Netflix, for example, had had a steady rise in subscriptions every year—with 19 million new subscribers in 2017, 25 million in 2018, and 27 million in 2019—but during the pandemic Netflix had a sudden spike in growth with over 40 million new subscribers (Iqbal 2021). This rapid rise in streaming subscriptions fits with the research conducted by Nielsen (the famous American media market analysis firm) that “found an average 61% increase in streaming video” during “major crises” (Spangler 2020). Similarly, Amazon—which operates both a streaming service and a home delivery service, among other pandemic-benefitting services—reported a “44 percent” rise in sales, a “220 percent” rise in profit, and a “51 percent” rise in workers during the pandemic, all of which “surpassed Wall Street’s expectations” (Weise 2021). And the technology that has become most famous during the pandemic, Zoom, saw “sales soar 326% to $2.6 billion in 2020” while “profits jumped from just $21.7 million in 2019 to $671.5 million” (BBC News 2021).

What I wish to examine in this essay however is not the question, the question that seems to have arisen daily since the coronavirus crisis began, of whether these technologies were adequate solutions to the lockdown-caused problems they were attempting to solve (e.g., Denning 2020; Newport 2020; Waller and Chakrabarti 2020). These technologies have allowed us to continue our normal lives during a pandemic, leading us each day to ask if these technologies are poor substitutes for what life was like before or instead if these technologies are in fact improvements over what life was like before. But the question that is less frequently asked, the question that I intend to investigate in this essay, is: what does it mean that we attempted and have indeed been able to use technologies to continue our normal lives during a pandemic?

In this essay, I will attempt to answer this question by, first, turning to the philosophy of technology known as postphenomenology. By using postphenomenological methods developed by Don Ihde to investigate the technology that has perhaps become most associated with the pandemic—Zoom—we can see how technologies have helped us during the pandemic to maintain normalcy. Though recent research has shown how the rise of Zoom has had an influence on various aspects of human experience, ranging from the classroom (Lowenthal et al 2020) to the courtroom (Puddister and Small 2020), through postphenomenology we can conduct a broader investigation of Zoom’s influence on human experience itself. Postphenomenology can illuminate both how Zoom has helped us during the pandemic, and how this help can at the same lead us to becoming blinded to how these technologies shape what we experience as normalcy.
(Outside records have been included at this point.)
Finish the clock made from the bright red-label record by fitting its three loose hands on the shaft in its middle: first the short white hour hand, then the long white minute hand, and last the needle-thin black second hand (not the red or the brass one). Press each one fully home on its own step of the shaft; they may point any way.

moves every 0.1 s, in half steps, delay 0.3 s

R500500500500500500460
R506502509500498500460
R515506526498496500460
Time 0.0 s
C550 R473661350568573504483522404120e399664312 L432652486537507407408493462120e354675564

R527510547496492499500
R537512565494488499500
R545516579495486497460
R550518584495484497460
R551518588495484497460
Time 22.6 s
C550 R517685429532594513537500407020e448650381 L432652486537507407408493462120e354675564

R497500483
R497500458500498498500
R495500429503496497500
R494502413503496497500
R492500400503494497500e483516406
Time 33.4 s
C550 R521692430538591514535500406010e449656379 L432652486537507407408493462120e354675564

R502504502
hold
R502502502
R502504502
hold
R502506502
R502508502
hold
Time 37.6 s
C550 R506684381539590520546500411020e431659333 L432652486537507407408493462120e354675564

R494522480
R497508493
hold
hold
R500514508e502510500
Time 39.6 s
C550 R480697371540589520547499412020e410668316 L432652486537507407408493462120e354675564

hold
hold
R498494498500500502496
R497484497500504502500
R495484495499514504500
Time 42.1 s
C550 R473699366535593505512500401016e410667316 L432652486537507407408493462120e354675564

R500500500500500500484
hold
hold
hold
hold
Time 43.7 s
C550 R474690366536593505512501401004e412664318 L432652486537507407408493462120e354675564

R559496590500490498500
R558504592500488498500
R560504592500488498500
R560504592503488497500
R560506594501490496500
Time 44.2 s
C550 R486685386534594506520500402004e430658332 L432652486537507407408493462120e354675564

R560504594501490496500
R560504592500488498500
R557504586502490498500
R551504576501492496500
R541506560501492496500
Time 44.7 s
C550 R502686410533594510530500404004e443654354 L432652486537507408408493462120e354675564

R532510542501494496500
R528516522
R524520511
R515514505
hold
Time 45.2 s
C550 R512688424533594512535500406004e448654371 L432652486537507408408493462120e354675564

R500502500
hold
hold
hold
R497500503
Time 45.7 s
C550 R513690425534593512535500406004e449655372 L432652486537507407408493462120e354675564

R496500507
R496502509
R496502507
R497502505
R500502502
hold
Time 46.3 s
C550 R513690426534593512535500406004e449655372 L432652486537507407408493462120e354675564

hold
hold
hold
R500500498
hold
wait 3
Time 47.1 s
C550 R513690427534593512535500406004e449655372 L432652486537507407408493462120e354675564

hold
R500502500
Second, I will turn to the work of Heidegger as from the Heideggerian perspective on Zoom we can see the danger of transforming our homes into workplaces as it entails transforming ourselves into mere tools, tools who, thanks to Zoom, can be called upon and ordered to work as needed. Yet by turning back to Ihde, as well as to the critical theory of technology of Andrew Feenberg, we can see why such a Heideggerian critique of Zoom might be too deterministic and might be better aimed instead at Capitalism. For Feenberg it would be particularly important to recognize that Zoom, as an online platform, could provide users an opportunity for not just working from home, but for activism from home.